Co-authored-by: hugo <hugoms@me.com>
2026-03-09 14:43:18 +01:00

25 KiB

bDS — Remaining Feature Work

This document covers the features described in VISION.md that are not yet implemented. Each section is a self-contained plan that can be picked up independently.


1. Post Translation System

Goal

Posts keep their canonical metadata in the main posts table. Translations are stored separately so translated variants cannot drift into full independent posts with their own unrelated metadata. The system must expose translation availability everywhere posts are consumed.

Current State

  • No translation storage model yet.
  • No translation relationship tracking yet.
  • No translation-aware post metadata such as availableLanguages yet.
  • No language/missing-language filtering in post query APIs yet.
  • AI post language detection already exists via chat:detectPostLanguage.
  • AI post analysis already exists via chat:analyzePost and already suggests title, excerpt, and slug.
  • Project-level mainLanguage already exists.

Implementation Plan

1.1 Database Schema

Add a dedicated translations table instead of storing translations as normal posts.

Each translation row should contain only:

  • its own ID
  • translationFor referencing the source post ID
  • language
  • title
  • excerpt
  • content for draft translations only
  • normal timestamps/status fields needed for lifecycle management

Published translations follow the same rule as published posts: body content is not stored in the database and is read from the filesystem.

1.2 YAML Frontmatter

Store translation files separately but in the same general markdown + YAML frontmatter style as posts, with only the supported translation fields:

translationFor: <original-post-id>
language: fr
title: ...
excerpt: ...

Draft translation files include markdown body content. Published translation files keep content only in the file, not in the database. File naming is based on the source post slug plus the language code, for example:

  • this-slug.md for the source post
  • this-slug.fr.md for the French translation

1.3 PostEngine Extensions

Add translation-aware storage and lookup methods instead of treating translations as regular posts.

  • Create/read/update/publish translation records.
  • Resolve translations for a post by source post ID.
  • Prevent duplicate translations for the same (translationFor, language) pair.
  • Keep source post metadata authoritative; translations only override the fields they actually own.
  • Keep getPost(id) and getPostBySlug(slug) canonical-only.
  • Add explicit translation reads such as getPostTranslation(postId, language) and getPostTranslations(postId) instead of overloading getPost() with an optional language parameter.
  • If callers need "best variant for language X", add a separate higher-level resolver rather than changing the semantics of the base post APIs.

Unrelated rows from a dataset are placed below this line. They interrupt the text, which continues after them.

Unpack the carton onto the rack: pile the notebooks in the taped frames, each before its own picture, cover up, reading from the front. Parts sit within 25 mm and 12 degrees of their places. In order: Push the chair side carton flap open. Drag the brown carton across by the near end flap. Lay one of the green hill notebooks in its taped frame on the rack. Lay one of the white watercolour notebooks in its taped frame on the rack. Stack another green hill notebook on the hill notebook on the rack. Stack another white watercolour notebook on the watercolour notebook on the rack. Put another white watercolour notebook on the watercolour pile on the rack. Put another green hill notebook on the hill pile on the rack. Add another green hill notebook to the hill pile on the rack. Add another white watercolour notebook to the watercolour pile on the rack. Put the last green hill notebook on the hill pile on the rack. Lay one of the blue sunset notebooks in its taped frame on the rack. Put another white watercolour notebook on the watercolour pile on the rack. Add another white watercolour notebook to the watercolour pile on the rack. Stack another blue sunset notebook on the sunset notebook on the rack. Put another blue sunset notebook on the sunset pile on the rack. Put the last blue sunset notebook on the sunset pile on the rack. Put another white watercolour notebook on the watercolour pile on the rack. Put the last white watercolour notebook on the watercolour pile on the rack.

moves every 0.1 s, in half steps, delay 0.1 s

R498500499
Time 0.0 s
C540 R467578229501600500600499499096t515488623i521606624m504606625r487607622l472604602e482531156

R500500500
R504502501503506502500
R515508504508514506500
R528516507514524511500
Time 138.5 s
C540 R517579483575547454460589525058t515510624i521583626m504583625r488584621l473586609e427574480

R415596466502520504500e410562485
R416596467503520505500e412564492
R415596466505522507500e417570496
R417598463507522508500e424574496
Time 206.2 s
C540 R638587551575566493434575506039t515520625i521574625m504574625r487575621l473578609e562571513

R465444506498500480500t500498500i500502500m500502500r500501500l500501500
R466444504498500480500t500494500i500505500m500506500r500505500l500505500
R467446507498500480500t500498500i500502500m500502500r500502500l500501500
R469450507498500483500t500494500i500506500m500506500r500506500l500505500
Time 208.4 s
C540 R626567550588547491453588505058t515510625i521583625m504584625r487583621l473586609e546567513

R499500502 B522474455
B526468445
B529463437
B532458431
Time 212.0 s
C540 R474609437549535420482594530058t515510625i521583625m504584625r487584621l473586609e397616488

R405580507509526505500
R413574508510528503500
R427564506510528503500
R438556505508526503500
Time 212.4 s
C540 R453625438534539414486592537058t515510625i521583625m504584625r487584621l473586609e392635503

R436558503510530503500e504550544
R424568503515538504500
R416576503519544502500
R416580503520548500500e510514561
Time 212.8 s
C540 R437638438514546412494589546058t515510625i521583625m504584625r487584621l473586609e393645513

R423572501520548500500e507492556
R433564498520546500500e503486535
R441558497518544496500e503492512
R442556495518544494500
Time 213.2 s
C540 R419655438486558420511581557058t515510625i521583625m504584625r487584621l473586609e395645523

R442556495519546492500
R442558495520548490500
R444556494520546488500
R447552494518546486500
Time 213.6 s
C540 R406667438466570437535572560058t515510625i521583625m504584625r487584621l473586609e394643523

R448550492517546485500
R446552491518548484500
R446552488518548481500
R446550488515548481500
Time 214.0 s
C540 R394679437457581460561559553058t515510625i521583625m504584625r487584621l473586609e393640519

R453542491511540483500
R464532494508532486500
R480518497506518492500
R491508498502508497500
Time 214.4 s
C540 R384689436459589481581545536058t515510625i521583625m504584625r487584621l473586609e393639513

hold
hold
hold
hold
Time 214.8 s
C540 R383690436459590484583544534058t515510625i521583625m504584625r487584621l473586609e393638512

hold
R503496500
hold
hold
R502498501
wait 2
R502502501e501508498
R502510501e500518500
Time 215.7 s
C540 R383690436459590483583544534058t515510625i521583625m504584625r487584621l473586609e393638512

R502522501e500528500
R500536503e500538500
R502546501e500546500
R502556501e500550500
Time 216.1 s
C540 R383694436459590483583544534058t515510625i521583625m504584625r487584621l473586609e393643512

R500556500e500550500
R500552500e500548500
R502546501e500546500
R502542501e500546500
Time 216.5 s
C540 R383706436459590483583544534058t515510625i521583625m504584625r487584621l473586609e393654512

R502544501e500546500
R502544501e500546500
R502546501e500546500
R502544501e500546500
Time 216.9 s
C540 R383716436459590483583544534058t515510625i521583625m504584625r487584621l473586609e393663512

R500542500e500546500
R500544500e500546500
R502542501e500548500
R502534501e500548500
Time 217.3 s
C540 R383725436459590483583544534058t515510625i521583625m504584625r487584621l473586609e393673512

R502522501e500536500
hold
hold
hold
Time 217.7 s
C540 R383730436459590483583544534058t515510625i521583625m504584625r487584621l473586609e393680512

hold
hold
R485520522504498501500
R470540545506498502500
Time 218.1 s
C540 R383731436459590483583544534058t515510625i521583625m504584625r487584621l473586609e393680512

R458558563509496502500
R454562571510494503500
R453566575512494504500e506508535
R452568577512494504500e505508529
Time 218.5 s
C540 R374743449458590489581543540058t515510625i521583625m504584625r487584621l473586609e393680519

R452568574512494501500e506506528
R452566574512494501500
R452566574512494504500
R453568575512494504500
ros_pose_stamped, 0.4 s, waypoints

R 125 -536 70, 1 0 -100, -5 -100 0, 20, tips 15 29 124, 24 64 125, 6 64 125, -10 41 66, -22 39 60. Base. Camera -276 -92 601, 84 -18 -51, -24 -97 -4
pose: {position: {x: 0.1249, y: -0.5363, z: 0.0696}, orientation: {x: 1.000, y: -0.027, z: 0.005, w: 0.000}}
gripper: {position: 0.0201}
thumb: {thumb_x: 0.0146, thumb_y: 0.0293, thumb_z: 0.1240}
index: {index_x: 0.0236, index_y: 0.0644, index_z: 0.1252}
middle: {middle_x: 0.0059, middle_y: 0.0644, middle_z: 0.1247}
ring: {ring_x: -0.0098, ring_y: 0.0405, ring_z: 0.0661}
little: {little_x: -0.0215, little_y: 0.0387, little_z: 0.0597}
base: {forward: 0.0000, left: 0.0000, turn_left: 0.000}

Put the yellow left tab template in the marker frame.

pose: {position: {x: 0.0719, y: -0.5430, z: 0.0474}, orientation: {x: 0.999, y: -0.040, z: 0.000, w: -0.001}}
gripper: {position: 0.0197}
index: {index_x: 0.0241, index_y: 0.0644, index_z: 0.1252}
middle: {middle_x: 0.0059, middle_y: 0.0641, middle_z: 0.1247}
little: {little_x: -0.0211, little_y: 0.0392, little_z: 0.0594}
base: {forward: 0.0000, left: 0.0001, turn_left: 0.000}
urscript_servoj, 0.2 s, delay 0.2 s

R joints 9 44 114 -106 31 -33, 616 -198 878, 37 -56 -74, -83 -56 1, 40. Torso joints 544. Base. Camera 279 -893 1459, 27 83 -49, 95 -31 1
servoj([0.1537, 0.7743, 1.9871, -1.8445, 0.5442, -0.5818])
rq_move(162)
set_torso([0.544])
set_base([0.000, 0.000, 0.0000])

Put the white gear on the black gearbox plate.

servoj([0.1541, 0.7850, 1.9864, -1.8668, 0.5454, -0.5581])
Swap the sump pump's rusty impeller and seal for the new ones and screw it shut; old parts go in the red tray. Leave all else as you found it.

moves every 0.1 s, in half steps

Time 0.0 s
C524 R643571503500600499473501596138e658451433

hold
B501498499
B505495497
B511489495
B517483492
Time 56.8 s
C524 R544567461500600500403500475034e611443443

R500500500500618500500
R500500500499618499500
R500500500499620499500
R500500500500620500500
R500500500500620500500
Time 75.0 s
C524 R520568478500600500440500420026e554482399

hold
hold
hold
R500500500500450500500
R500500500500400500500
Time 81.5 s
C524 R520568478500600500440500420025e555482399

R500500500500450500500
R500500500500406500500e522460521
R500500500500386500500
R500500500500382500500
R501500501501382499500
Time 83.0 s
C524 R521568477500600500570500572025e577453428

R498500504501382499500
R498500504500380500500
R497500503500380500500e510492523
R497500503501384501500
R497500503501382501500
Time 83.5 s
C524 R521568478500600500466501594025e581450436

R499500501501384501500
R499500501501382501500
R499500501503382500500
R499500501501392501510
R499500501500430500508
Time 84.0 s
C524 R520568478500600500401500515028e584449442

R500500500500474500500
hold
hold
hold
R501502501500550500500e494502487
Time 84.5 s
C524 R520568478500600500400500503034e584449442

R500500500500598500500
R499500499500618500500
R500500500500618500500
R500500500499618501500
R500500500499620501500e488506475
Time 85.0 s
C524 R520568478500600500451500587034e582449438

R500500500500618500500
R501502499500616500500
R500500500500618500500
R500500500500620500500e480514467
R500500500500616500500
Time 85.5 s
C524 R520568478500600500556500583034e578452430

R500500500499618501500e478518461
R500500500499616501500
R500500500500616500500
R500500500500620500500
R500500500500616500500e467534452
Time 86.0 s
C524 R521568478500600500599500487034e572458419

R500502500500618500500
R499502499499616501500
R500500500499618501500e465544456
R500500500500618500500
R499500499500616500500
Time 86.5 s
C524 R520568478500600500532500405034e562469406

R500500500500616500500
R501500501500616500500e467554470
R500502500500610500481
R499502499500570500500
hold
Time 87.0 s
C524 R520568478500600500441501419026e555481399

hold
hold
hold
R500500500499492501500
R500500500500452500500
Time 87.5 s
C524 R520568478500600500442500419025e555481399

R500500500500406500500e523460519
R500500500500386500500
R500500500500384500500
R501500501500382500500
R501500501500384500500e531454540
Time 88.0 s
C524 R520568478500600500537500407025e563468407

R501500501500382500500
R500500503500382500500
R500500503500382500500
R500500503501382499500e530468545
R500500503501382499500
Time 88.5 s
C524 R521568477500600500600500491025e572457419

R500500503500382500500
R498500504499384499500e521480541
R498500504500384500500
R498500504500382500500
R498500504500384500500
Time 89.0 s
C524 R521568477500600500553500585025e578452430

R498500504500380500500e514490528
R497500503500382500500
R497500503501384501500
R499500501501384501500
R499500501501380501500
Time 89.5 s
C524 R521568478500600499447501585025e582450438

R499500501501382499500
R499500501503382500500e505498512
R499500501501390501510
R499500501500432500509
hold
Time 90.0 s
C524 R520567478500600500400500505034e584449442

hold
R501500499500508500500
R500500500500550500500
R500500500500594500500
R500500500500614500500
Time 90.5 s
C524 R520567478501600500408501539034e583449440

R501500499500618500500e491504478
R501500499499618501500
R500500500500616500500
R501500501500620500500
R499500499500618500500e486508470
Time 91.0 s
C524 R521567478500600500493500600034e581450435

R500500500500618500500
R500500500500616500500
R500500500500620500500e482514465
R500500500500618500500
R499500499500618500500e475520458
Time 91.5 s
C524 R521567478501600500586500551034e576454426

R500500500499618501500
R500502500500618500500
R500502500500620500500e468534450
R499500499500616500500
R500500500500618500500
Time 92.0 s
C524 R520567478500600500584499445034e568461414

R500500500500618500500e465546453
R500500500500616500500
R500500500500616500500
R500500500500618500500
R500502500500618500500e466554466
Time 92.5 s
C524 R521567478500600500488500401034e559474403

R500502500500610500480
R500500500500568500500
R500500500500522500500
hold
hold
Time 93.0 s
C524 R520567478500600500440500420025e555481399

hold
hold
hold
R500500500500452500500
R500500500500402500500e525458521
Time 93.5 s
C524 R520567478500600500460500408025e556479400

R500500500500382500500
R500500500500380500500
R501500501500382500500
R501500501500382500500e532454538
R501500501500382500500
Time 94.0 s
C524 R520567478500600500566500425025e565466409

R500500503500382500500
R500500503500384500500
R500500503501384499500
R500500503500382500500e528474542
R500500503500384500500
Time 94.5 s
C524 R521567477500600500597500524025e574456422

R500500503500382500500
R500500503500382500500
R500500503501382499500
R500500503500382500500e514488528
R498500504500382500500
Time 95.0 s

Post APIs should expose an availableLanguages meta field derived from the translations table for every source post.

1.4 AI Translation Tools in OpenCodeManager

Add translation generation on top of the existing one-shot AI tooling.

translatePost(postId, targetLanguage)

  • Read the source post's full content plus title/excerpt.
  • Return translated title, excerpt, and markdown content.
  • Create or update a translation record/file from the returned data.
  • After the post translation is persisted, cascade to linked media: for every image linked to the source post that does not already have a translation for targetLanguage, call translateMediaMetadata(mediaId, targetLanguage) (see §2.5) to keep the post and its images in the same set of languages.

Language detection and excerpt suggestion already exist; this step is only about translation-specific tooling.

1.5 Import Pipeline Integration

Integrate with the existing import flow without redefining source posts as translations.

  1. Call detectPostLanguage() to set the language field.
  2. Optionally queue translation generation for configured target languages.
  3. Persist generated results as translation records/files linked via translationFor.

This is optional and should be configurable per import definition (a checkbox "Auto-detect language and translate" in ImportAnalysisView).

1.6 API Surface

Expose translation metadata consistently across all post consumers:

  • Templates and Python scripts can read post.meta.availableLanguages.
  • Internal AI tools can inspect available translation languages.
  • MCP post APIs return the same availableLanguages data.
  • Python post-query APIs support filtering by language and by missing translation language, so callers can ask for posts available in French or posts missing Spanish.
  • The same language and missing-language filters must be available to internal AI tools and MCP server queries.

1.7 UI — Translation Panel

In the post editor metadata area, add a "Translations" section:

  • Show current post language (dropdown to change).
  • List existing translations by language.
  • "Translate to..." creates or refreshes the separate translation record.
  • Show which configured languages are still missing.

In the sidebar post list, optionally show a language badge per post.

1.8 Publishing Pipeline

In PageRenderer and BlogGenerationEngine:

  • Resolve alternate-language links from the translations table.
  • Add hreflang metadata and language switcher data from DB-backed translation availability.
  • Include alternate language entries in sitemap generation.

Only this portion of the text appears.